Consider what would happen to your "mind" if you moved the neurons a foot apart, a kilometer apart, an astronomical unit apart. Your computational throughput is going to slow down significantly.

The only solution is to put the stars *very* close together (but not so close as to collide or produce a black hole). Well, this architecture sounds a lot like a "globular cluster" (hundreds of thousands or millions of stars in the space of a few hundred light years). GCs have stars that are metal-poor, implying they are either very old (and natural) or perhaps relatively young but the metal has been artificially removed. If true, you have one "activity" that SIs do -- strip stars of metals for comutronium/memorenium construction and dump the H/He back into the stars for further processing.

My favorite theory of M-brains says that they hide the stars, but there may be some architectures [esp. long term memory storage units] where you have little use for the energy but metal (C/Fe/etc.) is in really short supply.
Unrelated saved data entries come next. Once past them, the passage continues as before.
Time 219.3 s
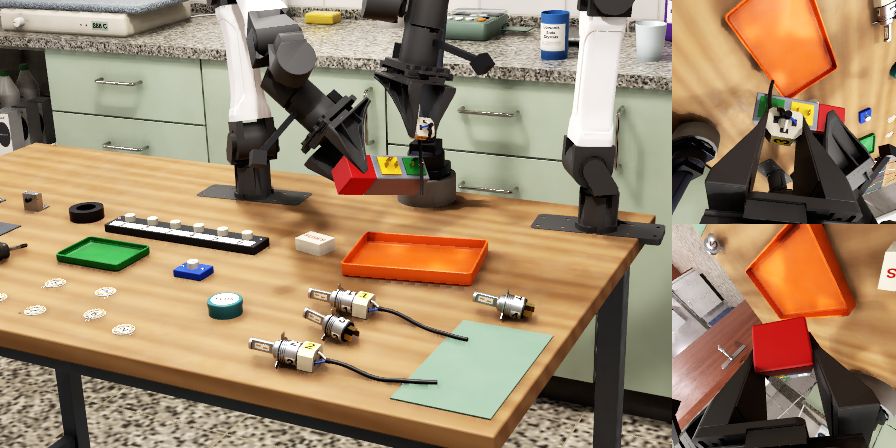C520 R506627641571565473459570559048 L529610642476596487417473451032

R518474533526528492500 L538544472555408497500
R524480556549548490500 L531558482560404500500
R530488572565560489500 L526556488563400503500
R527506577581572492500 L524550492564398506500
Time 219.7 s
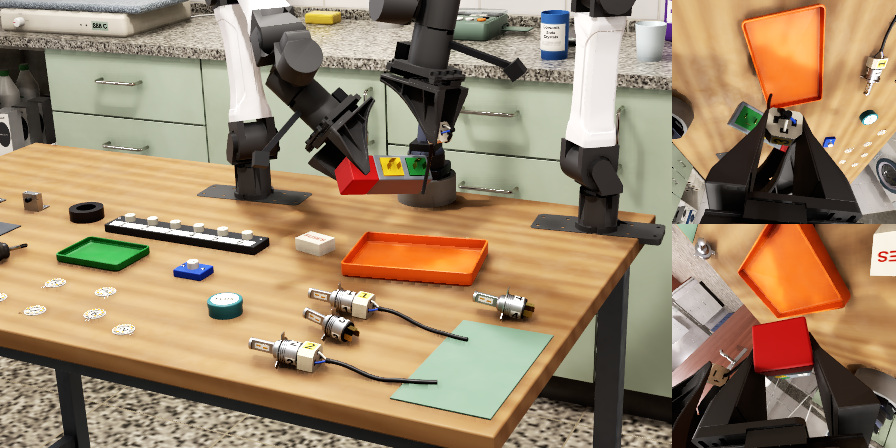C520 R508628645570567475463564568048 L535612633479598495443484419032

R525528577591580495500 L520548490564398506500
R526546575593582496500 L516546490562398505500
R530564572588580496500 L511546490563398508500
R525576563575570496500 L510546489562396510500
What I don't know at this time is whether or not the masses of GCs significantly exceeds the estimates from the visible stars. If this were true then visible GCs are the hard drives or tape backups. There might be "hidden" GCs that would be the Super-SI CPU "clusters" that think about really "long-term" problems (sure, the LogP parameters are poor (inter-CPU times of weeks to months), but they are better than a single-SI and you've got billions of years anyway).